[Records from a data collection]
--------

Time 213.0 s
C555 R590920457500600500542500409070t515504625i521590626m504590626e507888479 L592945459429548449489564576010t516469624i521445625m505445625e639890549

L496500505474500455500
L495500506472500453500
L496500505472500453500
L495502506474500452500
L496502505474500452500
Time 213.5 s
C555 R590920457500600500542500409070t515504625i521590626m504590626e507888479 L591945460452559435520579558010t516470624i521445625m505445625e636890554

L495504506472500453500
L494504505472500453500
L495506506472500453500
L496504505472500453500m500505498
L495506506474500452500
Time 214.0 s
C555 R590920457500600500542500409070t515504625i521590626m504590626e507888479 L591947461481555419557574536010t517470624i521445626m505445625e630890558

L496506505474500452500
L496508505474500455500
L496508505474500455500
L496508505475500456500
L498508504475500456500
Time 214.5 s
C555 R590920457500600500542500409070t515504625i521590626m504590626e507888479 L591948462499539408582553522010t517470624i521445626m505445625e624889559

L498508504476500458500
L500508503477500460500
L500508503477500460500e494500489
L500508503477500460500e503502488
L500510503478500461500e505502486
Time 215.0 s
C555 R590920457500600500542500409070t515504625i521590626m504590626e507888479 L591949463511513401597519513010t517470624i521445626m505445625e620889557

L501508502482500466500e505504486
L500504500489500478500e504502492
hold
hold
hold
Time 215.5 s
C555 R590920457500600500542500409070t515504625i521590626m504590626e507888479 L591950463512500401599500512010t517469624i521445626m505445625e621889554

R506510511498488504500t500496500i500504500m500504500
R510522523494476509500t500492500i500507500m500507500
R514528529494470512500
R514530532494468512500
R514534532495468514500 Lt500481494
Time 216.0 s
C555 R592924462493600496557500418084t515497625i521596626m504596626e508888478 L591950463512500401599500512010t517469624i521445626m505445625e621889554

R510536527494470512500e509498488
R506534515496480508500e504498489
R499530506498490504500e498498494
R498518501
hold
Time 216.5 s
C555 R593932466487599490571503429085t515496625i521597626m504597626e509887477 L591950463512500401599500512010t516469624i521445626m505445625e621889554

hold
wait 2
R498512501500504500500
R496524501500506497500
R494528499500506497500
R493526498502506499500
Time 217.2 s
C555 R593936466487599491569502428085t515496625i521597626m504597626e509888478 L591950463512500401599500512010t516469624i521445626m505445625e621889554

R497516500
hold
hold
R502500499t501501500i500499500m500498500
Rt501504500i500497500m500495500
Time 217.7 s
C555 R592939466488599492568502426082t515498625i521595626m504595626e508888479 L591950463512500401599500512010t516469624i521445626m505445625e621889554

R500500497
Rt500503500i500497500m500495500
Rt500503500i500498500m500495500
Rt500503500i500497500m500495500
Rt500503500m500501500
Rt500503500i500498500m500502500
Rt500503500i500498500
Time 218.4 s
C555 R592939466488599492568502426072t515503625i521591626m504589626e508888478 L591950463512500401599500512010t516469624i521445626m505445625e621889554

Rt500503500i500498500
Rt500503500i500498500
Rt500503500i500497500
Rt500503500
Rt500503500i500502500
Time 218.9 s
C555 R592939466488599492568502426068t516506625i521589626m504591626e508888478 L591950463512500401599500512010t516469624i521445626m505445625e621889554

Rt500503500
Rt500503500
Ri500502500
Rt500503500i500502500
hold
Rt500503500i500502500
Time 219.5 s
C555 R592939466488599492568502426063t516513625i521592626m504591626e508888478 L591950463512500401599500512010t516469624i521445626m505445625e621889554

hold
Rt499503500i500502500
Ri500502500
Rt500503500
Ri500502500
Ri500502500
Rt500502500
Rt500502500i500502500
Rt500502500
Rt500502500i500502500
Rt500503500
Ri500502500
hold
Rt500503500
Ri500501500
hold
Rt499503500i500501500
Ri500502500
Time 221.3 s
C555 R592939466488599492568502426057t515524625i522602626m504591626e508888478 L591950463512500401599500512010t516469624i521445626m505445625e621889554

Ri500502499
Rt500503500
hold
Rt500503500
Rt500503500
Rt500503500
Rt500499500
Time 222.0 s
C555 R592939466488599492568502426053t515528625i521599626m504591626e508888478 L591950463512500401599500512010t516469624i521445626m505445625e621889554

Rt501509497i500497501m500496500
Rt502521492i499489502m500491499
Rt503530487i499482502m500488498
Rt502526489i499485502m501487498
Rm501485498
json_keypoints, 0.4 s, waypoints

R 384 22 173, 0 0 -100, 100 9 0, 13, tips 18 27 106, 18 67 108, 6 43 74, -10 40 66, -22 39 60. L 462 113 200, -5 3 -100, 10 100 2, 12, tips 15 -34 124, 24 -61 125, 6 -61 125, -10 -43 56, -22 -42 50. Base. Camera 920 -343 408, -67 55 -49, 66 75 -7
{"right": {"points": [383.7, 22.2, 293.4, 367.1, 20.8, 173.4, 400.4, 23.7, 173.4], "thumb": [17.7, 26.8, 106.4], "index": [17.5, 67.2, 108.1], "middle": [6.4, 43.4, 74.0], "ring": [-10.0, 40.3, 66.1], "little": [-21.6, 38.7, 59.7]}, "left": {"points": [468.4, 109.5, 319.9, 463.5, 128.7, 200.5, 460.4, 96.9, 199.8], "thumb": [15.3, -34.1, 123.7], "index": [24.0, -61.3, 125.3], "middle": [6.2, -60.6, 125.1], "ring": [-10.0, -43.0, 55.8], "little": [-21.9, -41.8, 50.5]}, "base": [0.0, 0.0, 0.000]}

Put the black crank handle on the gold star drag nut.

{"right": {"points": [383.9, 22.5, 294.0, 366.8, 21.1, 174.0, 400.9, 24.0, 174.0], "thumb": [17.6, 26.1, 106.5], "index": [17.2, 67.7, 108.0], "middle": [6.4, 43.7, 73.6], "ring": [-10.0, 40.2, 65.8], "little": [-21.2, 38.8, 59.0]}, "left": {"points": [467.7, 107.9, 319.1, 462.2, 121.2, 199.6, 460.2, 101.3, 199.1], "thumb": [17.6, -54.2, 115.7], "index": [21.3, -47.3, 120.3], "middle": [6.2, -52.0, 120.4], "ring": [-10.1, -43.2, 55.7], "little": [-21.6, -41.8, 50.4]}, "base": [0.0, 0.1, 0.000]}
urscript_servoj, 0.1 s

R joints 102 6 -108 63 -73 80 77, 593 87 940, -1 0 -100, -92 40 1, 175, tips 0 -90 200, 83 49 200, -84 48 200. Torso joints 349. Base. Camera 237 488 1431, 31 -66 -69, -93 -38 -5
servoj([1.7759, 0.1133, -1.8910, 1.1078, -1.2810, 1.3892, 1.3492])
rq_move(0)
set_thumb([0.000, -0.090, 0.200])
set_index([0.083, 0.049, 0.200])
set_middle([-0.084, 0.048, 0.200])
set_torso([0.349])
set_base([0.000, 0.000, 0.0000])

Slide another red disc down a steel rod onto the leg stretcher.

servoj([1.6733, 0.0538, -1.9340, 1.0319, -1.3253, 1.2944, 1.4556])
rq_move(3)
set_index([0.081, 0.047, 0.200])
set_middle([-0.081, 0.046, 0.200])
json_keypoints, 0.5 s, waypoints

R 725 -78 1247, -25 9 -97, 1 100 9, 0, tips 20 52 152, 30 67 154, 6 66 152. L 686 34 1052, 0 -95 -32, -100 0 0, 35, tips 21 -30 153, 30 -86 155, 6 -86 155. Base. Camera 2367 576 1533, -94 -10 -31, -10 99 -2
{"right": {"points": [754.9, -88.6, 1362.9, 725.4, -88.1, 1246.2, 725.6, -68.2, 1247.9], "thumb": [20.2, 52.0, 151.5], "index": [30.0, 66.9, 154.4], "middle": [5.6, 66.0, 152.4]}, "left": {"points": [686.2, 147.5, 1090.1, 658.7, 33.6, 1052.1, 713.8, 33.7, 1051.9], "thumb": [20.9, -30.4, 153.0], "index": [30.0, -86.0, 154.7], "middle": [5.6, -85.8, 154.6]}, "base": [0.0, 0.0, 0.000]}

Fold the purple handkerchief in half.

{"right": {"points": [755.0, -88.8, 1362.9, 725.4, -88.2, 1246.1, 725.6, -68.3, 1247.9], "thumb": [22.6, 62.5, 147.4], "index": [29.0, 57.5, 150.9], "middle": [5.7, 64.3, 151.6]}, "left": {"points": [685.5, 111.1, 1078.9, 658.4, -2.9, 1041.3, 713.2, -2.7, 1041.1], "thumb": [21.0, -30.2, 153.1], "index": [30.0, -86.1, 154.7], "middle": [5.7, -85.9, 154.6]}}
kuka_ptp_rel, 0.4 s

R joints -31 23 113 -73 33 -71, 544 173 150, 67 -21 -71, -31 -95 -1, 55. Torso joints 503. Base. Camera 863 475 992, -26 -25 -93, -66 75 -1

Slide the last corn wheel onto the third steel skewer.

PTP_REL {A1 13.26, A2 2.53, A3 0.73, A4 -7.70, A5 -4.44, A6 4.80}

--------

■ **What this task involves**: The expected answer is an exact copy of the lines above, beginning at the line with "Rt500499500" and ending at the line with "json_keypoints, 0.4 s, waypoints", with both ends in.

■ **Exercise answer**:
Rt500499500
Time 222.0 s
C555 R592939466488599492568502426053t515528625i521599626m504591626e508888478 L591950463512500401599500512010t516469624i521445626m505445625e621889554

Rt501509497i500497501m500496500
Rt502521492i499489502m500491499
Rt503530487i499482502m500488498
Rt502526489i499485502m501487498
Rm501485498
json_keypoints, 0.4 s, waypoints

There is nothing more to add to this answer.